I see what you're saying. But all countries deal with external pressures and constraints to some degree or another. I don't think we can declare their choices under these constraints undemocratic without rendering the word "democracy" into a purely theoretical concept.


>I guess I don't really see the moral angle here, in one direction or the other.

You're only looking from one angle though. Try looking at it from Assange's perspective as GP suggested:

>Whereas I believe the GP was making a _moral_ argument, that Assange deserves it because he leaked US secrets.


The person who prefers a process that has the chance to land them in prison is rare indeed. But I'm not sure that's a moral argument, at least not as people think of it normally. Admittedly, there is a school, which I sometimes flirt with, that claims that moral statements are simply a specially coded statement of preference. But outside that context, I'm not sure exactly what aspect of Assange's perspective I'm meant to consider in this context.


> I guess I don't really see the moral angle here, in one direction or the other. Why shouldn't an entity try to impose its understanding of law and ethics where it can afford to?

You’ll have a hell of a good time exercising this conviction when China starts doing the same.

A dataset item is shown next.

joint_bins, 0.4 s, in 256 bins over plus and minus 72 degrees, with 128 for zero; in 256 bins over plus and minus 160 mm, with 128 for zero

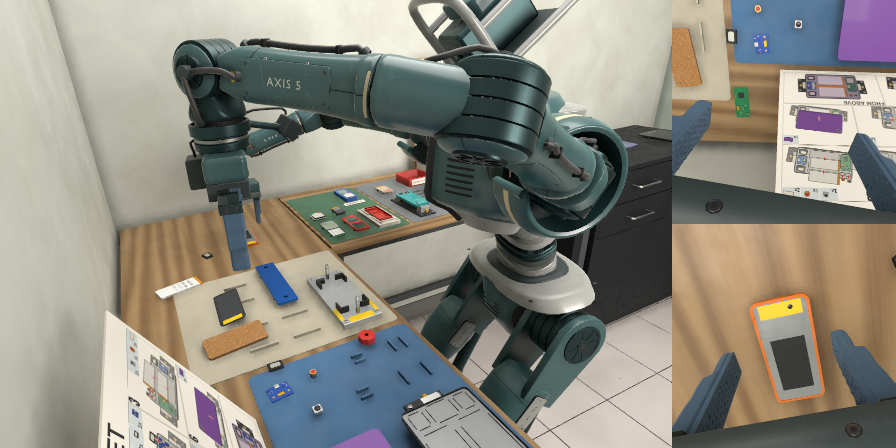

They’re already doing it to immediate neighbouring countries and have started doing so in the US through basic means of capitalistic influence.

I mean. They think they’re right. Why shouldn’t they? Who cares about nations having so called “sovereign” laws? What does your 1st amendment rights mean when China thinks you shouldn’t have it?


> You’ll have a hell of a good time exercising this conviction when China starts doing the same.

It would be truly upsetting if that ever happened, but mainly because so many of China's laws are bad, not because of something inherent about national borders. Fortunately I doubt China will ever have the will to use its power to bother me.


> The fact that that ally has no particular love of Assange either

Many countries are bound by the rule of law, and can't do arbitrary bad things to people they don't like


While he was not a US citizen, he is involved in a crime committed in the US. Just like if an American had hired an art thief to steal a painting from a European gallery.

The legal concept of extraterritorial jurisdiction is extremely complex and nuanced, but primarily falls upon the diplomatic power of the country that believes you broke their laws. (If you find this interesting you might enjoy reading about US v. Van Der End, in which a Dutch smuggler was arrested and charged in the US for sailing drugs to Canada)

However all of this is moot because he made the mistake of traveling to the UK and is currently being held by the British. In addition to leaking US secrets he also leaked GCHQ secrets and can be charged under the Official Secrets Act if extradition fails.